Equally important, Boomers and non-Boomers alike are refinancing in large numbers at historically low mortgage interest rates, significantly reducing the incentive to move. And, even for “move over” households that might want to sell and buy something else, the circular effect of a limited inventory means not being able to find a suitable replacement property at the desired price.
Similarly, new home construction for years has not been able to keep pace with the increasing number of new households, much less existing households looking for a new home. Homebuilders, generally, are trying to build more houses as demand remains strong and especially with the current low-interest-rate environment.
The pandemic created a temporary slowdown in construction activity, but recent data suggest housing starts will start coming back. Even so, it likely will not be enough to satisfy the demand.
New home construction faces several headwinds, including local zoning and other regulatory obstacles that increase cost or significantly constrain new development, land and land development costs, and especially, cutbacks by community and regional banks funding acquisition and development construction activity.

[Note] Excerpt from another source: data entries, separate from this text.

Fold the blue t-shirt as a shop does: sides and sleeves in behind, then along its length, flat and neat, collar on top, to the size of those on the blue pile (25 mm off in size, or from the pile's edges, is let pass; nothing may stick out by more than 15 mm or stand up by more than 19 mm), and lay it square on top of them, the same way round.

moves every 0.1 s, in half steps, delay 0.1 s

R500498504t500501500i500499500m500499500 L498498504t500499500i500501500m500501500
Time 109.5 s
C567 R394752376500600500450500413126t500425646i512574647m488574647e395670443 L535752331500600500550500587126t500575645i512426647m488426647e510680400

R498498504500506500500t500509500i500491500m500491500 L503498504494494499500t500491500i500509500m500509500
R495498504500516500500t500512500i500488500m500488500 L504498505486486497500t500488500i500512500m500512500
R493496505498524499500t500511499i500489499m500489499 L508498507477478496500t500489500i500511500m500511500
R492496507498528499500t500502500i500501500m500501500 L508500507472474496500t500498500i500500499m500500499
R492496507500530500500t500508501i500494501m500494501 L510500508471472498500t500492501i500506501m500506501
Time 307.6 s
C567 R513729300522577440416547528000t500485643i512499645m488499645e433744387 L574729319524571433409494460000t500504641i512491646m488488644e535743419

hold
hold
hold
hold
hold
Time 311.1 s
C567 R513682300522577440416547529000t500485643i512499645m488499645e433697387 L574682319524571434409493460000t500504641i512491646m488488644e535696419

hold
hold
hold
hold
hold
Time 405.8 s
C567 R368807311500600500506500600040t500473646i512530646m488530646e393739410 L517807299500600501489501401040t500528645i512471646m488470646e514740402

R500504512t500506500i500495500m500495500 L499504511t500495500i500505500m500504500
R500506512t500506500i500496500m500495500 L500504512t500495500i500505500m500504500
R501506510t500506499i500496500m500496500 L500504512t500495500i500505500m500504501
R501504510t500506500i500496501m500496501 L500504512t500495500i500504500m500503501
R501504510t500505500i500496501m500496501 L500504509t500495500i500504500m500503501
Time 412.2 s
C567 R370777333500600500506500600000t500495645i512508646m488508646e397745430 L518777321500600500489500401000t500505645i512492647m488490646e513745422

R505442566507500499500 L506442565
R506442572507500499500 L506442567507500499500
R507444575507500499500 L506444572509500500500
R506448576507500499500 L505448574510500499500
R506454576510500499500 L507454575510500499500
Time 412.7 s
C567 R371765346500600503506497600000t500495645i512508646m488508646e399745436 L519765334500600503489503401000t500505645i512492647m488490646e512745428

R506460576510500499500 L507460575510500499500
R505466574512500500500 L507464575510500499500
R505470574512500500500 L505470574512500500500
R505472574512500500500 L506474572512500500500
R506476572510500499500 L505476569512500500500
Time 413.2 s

The short-term limitation of construction labor due to COVID-19 should be overcome, but will take time.
Who he is: Director of economic research for home listing site Realtor.com
What he expects: The overall supply of homes for sale in the U.S. has reached an all-time low and while declines may stabilize, the shortage will likely fail to see improvement before the end of the year.
His reasoning: Total housing inventory was already declining in nearly every market across the country prior to the pandemic. Now, low mortgage rates and COVID disruptions have only accelerated the declines. This summer, supply remains 36% percent below last year’s levels, moving increasingly far from balanced conditions.
Going into the fall, more new homes will be built and more sellers will enter the market, potentially easing the declines in overall inventory. But the shortage will persist. The improved inflow of new and existing homes won't be enough to absorb the massive demand in the market. Despite lingering coronavirus, lockdown disruptions and economic concerns, interest in real estate remains high. Low mortgage rates, an aging Millennial population, and pandemic-induced purchases, have increased the backlog of buyers, permeating the imbalance of supply and demand.
As the trend continues, supply will continue eroding in the mid- and low-tier segments, as well as in secondary and exurban markets, which tend to offer better value, more space, and lower entry barriers. In markets with resilient economies and strong technology sectors, more interest will gradually move away from overvalued city centers and into less dense areas, made more attractive by remote work options.